Sunday, October 13, 2013

The dustup in Nowthen between the city officials and the winery, over winery events and scope of a business permit.



This post is here because of noticing an ABC Newspapers Letter, authored by a friend, Laurie Olmon (this link, search "Goose Lake" on the page to find the item). For reporting providing a context, Strib, here, Shannon Prather writing.

(Coincidently, please pardon the digression, but Prather also has written recently of East Bethel about to impose a good honest straightforward levy-based tax increase without any franchise fee mischief/nonsense, at least as reporting goes for this dance. Worth a look, " ... bond payments coming due," but keep to the main thread of this post for now please. Of all things, the contention appears to be the prior council hamstrung the present one, etc. Met Council, of all things, mentioned. This quote within the item, "Unfortunately, this just serves a very small area,” Davis said. “It’s a mile and a half along 65. It doesn’t serve a residential area. It serves a commercial area.”)

Back to the winery situation.
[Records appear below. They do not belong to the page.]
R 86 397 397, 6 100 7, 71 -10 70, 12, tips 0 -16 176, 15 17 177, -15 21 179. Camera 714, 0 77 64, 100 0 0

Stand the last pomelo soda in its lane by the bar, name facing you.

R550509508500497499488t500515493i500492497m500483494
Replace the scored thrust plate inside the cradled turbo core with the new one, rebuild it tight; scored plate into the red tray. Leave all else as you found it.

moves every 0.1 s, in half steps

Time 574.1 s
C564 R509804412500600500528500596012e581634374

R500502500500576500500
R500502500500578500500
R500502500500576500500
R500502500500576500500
From Prather's report, Strib's headlining italicized:

Nowthen winery faces showdown with city over hosted events
By: SHANNON PRATHER , Star Tribune - Updated: Feb. 12, 2013 - 4:09 PM
Someone noticed that the family business was sponsoring events that the city of Nowthen claims violate their special-use permit.



Relying on her family's roots in winemaking and her own background in horticulture, [Cindy] Ohman transformed a cornfield in the city of Nowthen into acres of grapevines, fruit trees and berry bushes, and she opened Anoka County's first winery in 2004.
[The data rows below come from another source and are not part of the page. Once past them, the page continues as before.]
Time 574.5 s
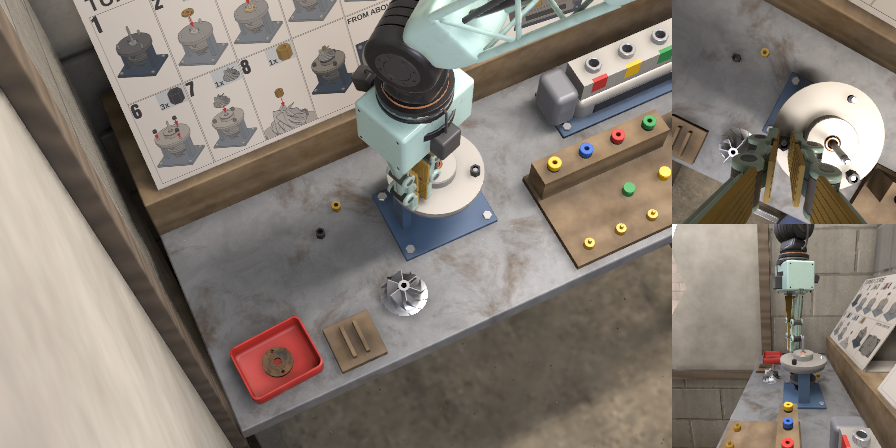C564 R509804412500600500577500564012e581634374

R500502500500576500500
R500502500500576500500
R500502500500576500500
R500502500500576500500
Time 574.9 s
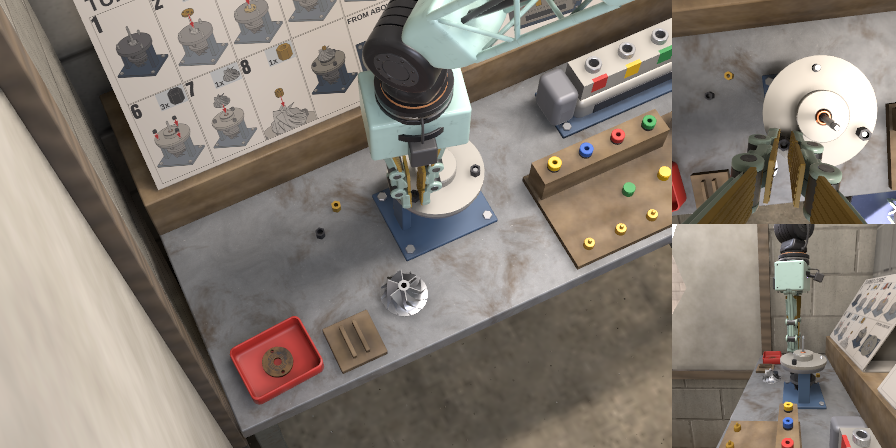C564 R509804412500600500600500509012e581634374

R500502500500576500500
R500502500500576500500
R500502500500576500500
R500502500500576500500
Today, Goose Lake Farm & Winery offers visitors nearly 50 varieties of wines. It has become a destination for wine tastings, a seasonal artisan and farmers market, and a site for intimate weddings and other summer gatherings.

But the Ohmans now face a showdown with the city, which says the winemakers have violated the terms of their conditional-use permit. The city attorney contends that the Ohmans are allowed to sell wine, and that's it -- that all the events, including weddings, seasonal markets and harvest celebrations, are violations of their permit.
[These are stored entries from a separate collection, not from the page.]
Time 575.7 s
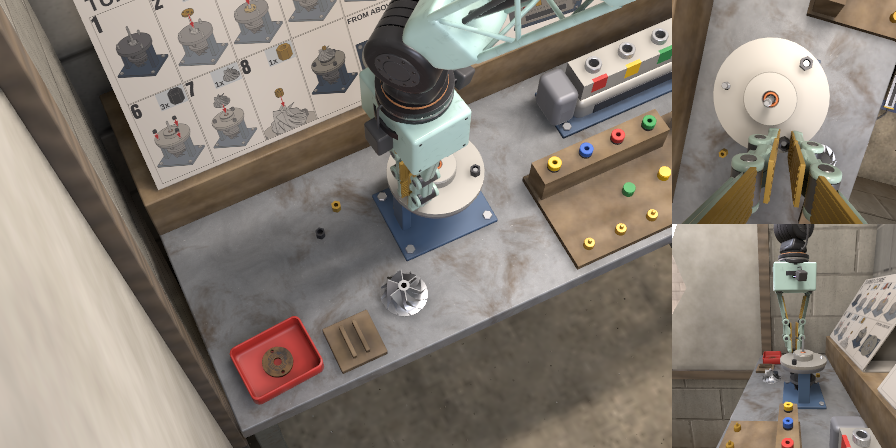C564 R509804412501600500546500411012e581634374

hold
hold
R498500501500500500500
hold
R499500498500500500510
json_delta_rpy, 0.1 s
The city is demanding that the Ohmans apply for an additional permit that outlines the winery's seasonal events and go through another public hearing.

After several terse exchanges and fearful that the city is overreaching, the Ohmans have hired an attorney. Ohman said that the city doesn't understand Minnesota's emerging winery business and that it is punishing Goose Lake for simply marketing and selling wine. She said creative tasting events are critical to sales because many wine connoisseurs are unfamiliar with Minnesota wines.

"This is about the experience. You can taste and shop and walk around the farm," Ohman said. "You will see that's what wineries are doing. We are not a liquor store."

Nowthen Mayor Bill Schulz is complimentary of the winery. He acknowledges that he's attended a dinner and tasting event there. But the bottom line, he says, is that the Ohmans need to comply with the ordinance, which requires more permitting and a public hearing.

Note: ABC Newspapers online letter writer, Laurie Olmon, is a separate person from Cindy Ohmon in the reporting. My understanding being Laurie has no personal stake in the winery's marketing effort, and that there is a name coincidence without kinship. I presume Laurie would have disclosed if kinship was at all at play.

WOW! Officiousness vs. private sector initiative, the stuff of which a seven to ten thousand page Ayn Rand novel could be tediously written.

It appears this thing is more a groundless spite fight than a need for some minor incremental town revenue. If that, it sucks. "Stick to real town business, please," seems the best advice for town officials at this point. Yet I keep an open mind and any advocate of the Nowthen town's position can write and submit a counterpoint post, which I would be willing to publish, here at Crabgrass.

Further links of interest: Here, here, here and here. I have never been to this particular site's tastings and farmers markets, and I dislike sweet wines preferring red cabs and such, but I understand the genre and note the farmers market thing has been embraced by Ramsey officials as a Town Center thing of merit (among the few and far between).

Even a village idiot, these days, must understand that wine tastings are an integral part of winery marketing, nationwide, with this marketing effort in Nowthen being no different from longer running more established practices I knew in past decades while living in Washington State, which has a thriving wine agri-industry.

Why in the world are those Nowthen politicians being so foolishly anti-business? It defies logic.

They must be taking stupidness pills. Over time. On a regular basis.